Феликс Розинер, насколько я помню, первым нарушил эту языковую традицию, присвоив своему главному герою имя, отчество и фамилию, имевшие в советской языковой практике, по словам Иосифа Бродского, статус, близкий к матерно-венерическому. Даже Василий Гроссман, впервые в советской литературе мощно поднявший тему совгосантисемитизма, не решился на подобное – он назвал одного из главных героев романа «Жизнь и судьба», гениального физика еврейского происхождения, достаточно нейтрально – Виктор Павлович Штрум. Феликс Розинер решился! Он писал в стиле кафкианского абсурдизма, и он решился...

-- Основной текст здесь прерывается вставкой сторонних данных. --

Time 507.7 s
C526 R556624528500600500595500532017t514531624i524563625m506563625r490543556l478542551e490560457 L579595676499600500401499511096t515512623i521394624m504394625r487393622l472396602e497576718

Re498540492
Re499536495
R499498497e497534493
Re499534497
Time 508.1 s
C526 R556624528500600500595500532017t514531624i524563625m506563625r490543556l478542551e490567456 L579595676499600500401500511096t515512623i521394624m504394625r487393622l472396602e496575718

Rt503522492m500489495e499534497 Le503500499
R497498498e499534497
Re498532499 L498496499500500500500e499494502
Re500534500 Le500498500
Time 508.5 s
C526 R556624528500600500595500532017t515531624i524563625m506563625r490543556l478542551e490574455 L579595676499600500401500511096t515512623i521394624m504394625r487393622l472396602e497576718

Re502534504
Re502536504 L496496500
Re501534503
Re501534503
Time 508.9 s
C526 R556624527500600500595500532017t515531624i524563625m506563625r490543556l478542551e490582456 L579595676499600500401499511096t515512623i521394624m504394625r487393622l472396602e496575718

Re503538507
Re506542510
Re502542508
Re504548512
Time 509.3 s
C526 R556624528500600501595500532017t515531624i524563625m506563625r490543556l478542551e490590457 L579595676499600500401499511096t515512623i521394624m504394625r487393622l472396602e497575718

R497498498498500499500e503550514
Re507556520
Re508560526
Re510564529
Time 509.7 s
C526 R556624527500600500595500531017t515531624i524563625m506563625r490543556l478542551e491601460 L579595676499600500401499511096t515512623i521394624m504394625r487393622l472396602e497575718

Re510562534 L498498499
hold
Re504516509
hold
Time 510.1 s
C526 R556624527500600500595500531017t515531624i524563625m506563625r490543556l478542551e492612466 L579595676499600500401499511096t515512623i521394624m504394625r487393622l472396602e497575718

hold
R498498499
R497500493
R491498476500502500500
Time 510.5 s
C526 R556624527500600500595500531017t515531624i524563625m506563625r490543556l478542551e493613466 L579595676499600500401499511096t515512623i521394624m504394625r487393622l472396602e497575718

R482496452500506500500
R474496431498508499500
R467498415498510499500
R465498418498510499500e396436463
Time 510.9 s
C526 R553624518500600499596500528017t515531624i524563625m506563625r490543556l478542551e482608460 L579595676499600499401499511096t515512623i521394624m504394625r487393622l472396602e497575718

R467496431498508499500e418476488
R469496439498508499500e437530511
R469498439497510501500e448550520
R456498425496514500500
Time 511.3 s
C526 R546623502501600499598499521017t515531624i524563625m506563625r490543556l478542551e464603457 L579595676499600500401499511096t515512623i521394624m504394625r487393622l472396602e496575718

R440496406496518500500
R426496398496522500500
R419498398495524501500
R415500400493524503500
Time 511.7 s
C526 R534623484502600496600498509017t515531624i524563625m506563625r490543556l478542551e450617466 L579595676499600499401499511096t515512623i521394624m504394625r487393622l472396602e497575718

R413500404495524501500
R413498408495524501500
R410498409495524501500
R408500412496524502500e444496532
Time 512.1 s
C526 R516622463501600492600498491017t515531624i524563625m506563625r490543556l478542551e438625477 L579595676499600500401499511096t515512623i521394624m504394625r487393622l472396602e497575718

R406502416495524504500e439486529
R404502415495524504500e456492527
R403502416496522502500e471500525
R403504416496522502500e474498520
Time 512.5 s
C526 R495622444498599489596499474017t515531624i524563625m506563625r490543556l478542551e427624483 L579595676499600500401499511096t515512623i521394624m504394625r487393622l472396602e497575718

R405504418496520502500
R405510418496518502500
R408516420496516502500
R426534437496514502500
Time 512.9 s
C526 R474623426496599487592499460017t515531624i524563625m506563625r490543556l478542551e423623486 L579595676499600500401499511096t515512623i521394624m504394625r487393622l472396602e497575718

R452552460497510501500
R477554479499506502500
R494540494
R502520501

Писательница Людмила Штерн в очерке о еврействе Иосифа Бродского заметила: «Только евреи знают, как “неуютно” было быть евреем в Советском Союзе». Неуютность эту герой Феликса Розинера познал сполна – со сталинских времен в коммунальном доме-сарае на окраине Москвы до времен брежневских в сибирском ссыльном лагере. Неуютность эта не раз оборачивалась тяжелыми ударами, которые, однако, Финкельмайер задним числом излагает с мягким юмором – для него советский госантисемитизм есть нечто вроде своеобычного природного явления, подобного промозглой дождливой погоде, явления, которое следует воспринимать как неизбежную данность, а не как злой людской умысел. Директор школы, милейший Сидор Николаевич, лишает его золотой медали по причине указания из районо, что, мол, «три золотых – у Штерна, Певзнера и этого... как там?... Финкельмайера...», и «мы столько пропустить не можем, одного снимаем». Затем Финкельмайера не принимают в МВТУ, поставив ему тройку за незаурядное сочинение по «Евгению Онегину», которого он знал наизусть от первой до последней строчки. Какие известные до боли ситуации, какой «знакомый до слез» выверенный событийный ряд!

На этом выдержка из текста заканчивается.